CEP is a model that can be related to state/event implementations for event-driven apps.  With CEP, there’s a kind of correlation front-end that accepts policies or definitions of the things that constitute relevant “raw” event sequences, and from them generates process triggers.  In theory, a CEP front-end could eliminate the need for explicit state/event programming, but users of CEP say that most of their implementations of event-driven apps use CEP only to summarize raw events, to cut down on the complexity of later state/event processes.

This opens the last of the issues of event-driven apps, which is event distribution.  Realistic event-driven systems tend to consist of Four classes of components—event generators that actually source the primary events in a system (sensors, for example), event distributors that take a single primary event and distribute it to multiple parties based on some publish/subscribe or bus process, and event processors that actually receive and “handle” events.  In some cases, event processors may then link back to process controllers that take real-world action.  All of this presumes some mechanism for event distribution, for which the event distributor processes are a key.

Distributors would normally have a fixed association with an event generator or a series of related generators, which means that it’s likely they have a dedicated connection of some sort.  You don’t want to have event generators, which are the devices likely to be most numerous in an event-driven system, handling a lot of processing or supporting a lot of direct connections—it raises costs and security concerns.  The distributors would define both a mechanism for knowing about the event processors that wanted a given event, and the connectivity framework that supported the distribution itself.

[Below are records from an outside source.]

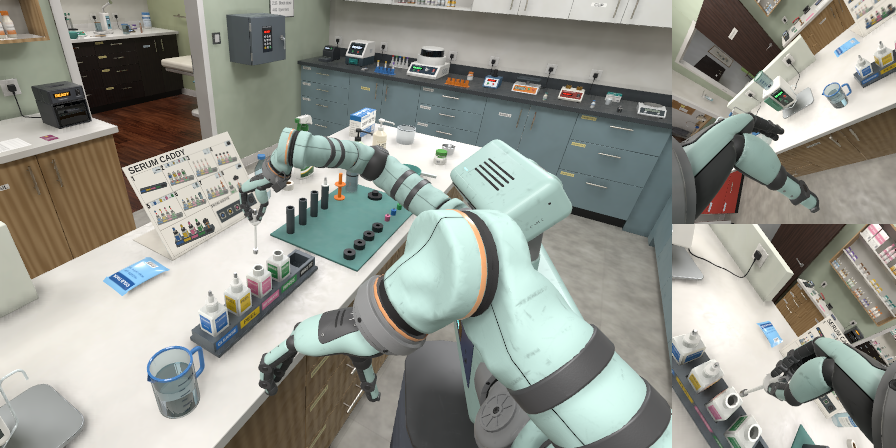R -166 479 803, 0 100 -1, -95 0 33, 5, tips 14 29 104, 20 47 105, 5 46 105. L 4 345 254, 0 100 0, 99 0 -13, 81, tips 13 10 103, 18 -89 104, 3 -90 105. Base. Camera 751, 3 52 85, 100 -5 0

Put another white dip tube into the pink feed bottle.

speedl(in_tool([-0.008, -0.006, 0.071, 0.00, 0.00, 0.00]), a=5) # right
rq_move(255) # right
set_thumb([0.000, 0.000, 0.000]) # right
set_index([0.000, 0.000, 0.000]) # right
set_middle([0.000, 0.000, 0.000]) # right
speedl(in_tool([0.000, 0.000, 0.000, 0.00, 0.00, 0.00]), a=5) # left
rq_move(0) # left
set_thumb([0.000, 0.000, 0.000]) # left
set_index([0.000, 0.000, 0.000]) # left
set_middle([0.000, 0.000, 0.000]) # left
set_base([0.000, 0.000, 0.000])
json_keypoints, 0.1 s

The overhead associated with an event distributor is important, and for two reasons.  First, many instances of the distributor are likely to be deployed, so you don’t want the process to be expensive to run.  Second, the distributor is in the primary path of events, and any latency introduced by the distributor will add to the “length of the control loop”, which is a way of describing the time interval between the generation of an event and the completion of the event processing.  It’s fair to say that the success of event-driven apps is linked explicitly to the effectiveness of event distributors.

This is why I believe that the focus of IoT on connecting event generators via cellular wireless is so illogical.  Not only should we be looking primarily at local low-cost connectivity for sensors (which is already the practice in the real world), we should be looking not at the service of connecting sensors but at the service of distributing events.  A network operator or cloud provider who had the right combination of edge computing and efficient event distribution could be the true, big, winner in the IoT race.

So why aren’t we seeing examples of this?  A big part, I think, is that in the financial markets of today, it’s only the current quarter that counts.  Things like 5G sensor connection are easy for the Street to understand, and easy to see as near-term revenue-generators.  Something like an edge-computing-and-event-distribution deployment looks like an enormous source of “first cost”, the dip in cash flow that accompanies a service that needs major infrastructure deployment before it generates any compensating revenue.  Another part is that the network operators, the most likely to be long-term players in an event-distribution market, aren’t software types and don’t see the need, or the necessary architectural steps involved in fulfilling it.

I’m of the view that without some explicit exploitation of the event distribution opportunity, there will be no meaningful IoT beyond the simple orderly growth of the same sort of private applications of event processing and process control that we’ve seen for decades.  With a good strategy in place, IoT will meet many (perhaps, optimistically, even most) of the high expectations the market has set for it.  And somebody, or a small group of companies, will make some big bucks.